Project founder Gianluca Masi wrote in his statement next to the image, “The above image was taken from a single 2-second exposure.” “The object looks like a sharp point of light in the center because the telescope followed it, so the stars left long trails in the background.”
NASA astronauts Jasmine Mogbeli and Loral O’Hara were intricately replacing parts of a solar panel when a toolbox “accidentally went missing,” the agency said in a Nov. 1 statement.
“Flight controllers detected the toolbox using the station’s external cameras. Representatives of the agency wrote that the tools were not needed until the end of the spacewalk. “Flight management analyzed the bag’s trajectory and determined that the risk of re-contact with the station was low, the crew and the space station were safe, and no further action was required. He determined that it was not necessary.”
The toolbox will float around our planet for several months until tendrils of Earth’s atmosphere pull it back and it burns safely above the surface at an altitude of about 70 miles (113 kilometers).
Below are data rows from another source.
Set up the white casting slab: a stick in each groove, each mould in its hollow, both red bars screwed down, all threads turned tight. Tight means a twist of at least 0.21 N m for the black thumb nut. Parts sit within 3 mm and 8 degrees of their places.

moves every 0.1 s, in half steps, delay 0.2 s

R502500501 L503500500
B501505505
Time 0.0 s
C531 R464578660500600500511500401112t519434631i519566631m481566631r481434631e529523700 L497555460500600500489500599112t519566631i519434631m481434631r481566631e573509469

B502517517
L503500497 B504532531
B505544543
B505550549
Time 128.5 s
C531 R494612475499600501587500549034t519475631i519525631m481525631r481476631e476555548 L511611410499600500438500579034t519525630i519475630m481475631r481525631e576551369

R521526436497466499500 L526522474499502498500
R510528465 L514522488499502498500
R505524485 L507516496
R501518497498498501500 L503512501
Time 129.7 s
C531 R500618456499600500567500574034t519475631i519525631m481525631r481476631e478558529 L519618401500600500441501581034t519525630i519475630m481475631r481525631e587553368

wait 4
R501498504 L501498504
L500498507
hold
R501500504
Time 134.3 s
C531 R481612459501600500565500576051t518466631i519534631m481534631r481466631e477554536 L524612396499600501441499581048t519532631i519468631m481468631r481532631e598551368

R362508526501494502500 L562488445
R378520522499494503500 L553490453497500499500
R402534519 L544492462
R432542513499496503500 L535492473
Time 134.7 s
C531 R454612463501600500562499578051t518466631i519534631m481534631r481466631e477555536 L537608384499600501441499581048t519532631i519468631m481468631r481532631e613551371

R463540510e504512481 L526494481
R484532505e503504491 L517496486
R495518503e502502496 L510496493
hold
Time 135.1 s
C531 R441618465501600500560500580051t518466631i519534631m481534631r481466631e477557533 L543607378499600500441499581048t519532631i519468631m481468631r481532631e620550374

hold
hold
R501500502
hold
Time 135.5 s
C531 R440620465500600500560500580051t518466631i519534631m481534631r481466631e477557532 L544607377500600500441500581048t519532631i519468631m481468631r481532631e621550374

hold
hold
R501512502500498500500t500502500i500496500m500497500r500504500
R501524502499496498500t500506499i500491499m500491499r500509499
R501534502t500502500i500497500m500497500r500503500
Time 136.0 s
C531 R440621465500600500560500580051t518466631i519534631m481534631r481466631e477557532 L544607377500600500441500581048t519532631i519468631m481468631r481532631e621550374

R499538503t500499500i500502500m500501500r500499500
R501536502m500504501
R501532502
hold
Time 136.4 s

As of last week, the bag was about 258 miles (415 kilometers) above Earth.
You can see the toolbox an astronaut dropped during a spacewalk on November 2, 2023.
The toolbox currently bears the US Space Force designation 58229/1998-067WC in the Artificial Object Cataloging System; Harvard-Smithsonian Center for Astrophysics astronomer Jonathan McDowell (who also tracks space launches, landings and re-entry) shares with X.
NASA keeps a close eye on any space debris that forms into the mile-long “pizza box” shape around the space station; During its 24 years of operation, the orbital complex has gone off course about 40 times, but the agency uses a conservative threshold of 1 in 10,000 chances to ensure the safety of the crew.
As the number of launches and satellites in orbit continues to increase, the potential for space debris also increases. European Space Agency models suggest there could be around 130 million pieces of space debris larger than a millimeter in size. But traceable cosmic elements are much fewer.